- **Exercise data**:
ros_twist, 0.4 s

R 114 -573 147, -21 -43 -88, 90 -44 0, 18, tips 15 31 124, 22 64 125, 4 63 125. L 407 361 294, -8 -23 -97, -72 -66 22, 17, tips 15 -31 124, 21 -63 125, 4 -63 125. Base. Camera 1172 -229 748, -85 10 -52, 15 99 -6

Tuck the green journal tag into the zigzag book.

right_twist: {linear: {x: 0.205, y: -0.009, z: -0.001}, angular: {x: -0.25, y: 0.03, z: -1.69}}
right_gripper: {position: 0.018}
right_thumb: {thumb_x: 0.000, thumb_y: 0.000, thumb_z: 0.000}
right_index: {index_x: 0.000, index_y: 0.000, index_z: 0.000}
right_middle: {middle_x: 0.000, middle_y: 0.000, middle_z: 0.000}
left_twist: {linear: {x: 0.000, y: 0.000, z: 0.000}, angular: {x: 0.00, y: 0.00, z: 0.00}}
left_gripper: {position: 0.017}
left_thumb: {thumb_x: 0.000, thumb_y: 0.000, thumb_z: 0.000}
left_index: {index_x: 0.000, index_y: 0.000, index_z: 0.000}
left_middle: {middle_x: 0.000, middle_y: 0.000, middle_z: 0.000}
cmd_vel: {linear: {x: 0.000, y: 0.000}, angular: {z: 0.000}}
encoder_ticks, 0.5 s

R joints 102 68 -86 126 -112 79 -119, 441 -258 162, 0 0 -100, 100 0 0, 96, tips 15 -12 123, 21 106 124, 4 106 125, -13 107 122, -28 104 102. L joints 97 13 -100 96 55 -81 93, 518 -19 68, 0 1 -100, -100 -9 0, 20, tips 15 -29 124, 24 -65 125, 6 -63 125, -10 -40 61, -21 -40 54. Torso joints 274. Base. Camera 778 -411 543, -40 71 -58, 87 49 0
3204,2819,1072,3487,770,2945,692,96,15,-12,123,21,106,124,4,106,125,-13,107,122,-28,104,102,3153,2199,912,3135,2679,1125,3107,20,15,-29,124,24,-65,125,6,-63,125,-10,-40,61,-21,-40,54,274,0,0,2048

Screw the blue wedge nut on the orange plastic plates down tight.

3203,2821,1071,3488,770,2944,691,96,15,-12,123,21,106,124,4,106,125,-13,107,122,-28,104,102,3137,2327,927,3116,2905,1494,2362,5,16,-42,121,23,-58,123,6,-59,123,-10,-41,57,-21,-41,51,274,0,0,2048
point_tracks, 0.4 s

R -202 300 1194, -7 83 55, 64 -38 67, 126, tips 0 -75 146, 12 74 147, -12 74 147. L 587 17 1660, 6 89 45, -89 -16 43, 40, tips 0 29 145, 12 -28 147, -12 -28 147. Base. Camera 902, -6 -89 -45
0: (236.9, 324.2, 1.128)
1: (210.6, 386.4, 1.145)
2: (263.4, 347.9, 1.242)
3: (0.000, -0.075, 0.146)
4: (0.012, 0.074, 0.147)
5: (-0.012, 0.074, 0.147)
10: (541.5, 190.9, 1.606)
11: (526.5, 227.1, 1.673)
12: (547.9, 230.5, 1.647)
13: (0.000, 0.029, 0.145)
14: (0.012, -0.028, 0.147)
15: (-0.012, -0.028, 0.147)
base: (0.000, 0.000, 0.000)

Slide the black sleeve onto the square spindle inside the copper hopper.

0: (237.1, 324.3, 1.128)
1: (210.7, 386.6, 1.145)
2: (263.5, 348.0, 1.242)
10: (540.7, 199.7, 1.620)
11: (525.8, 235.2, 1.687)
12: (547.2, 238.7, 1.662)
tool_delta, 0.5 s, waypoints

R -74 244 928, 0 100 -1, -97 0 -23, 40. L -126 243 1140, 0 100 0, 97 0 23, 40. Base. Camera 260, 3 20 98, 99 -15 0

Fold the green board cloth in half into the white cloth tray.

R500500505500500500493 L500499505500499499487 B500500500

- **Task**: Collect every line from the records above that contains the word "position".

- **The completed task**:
right_gripper: {position: 0.018}
left_gripper: {position: 0.017}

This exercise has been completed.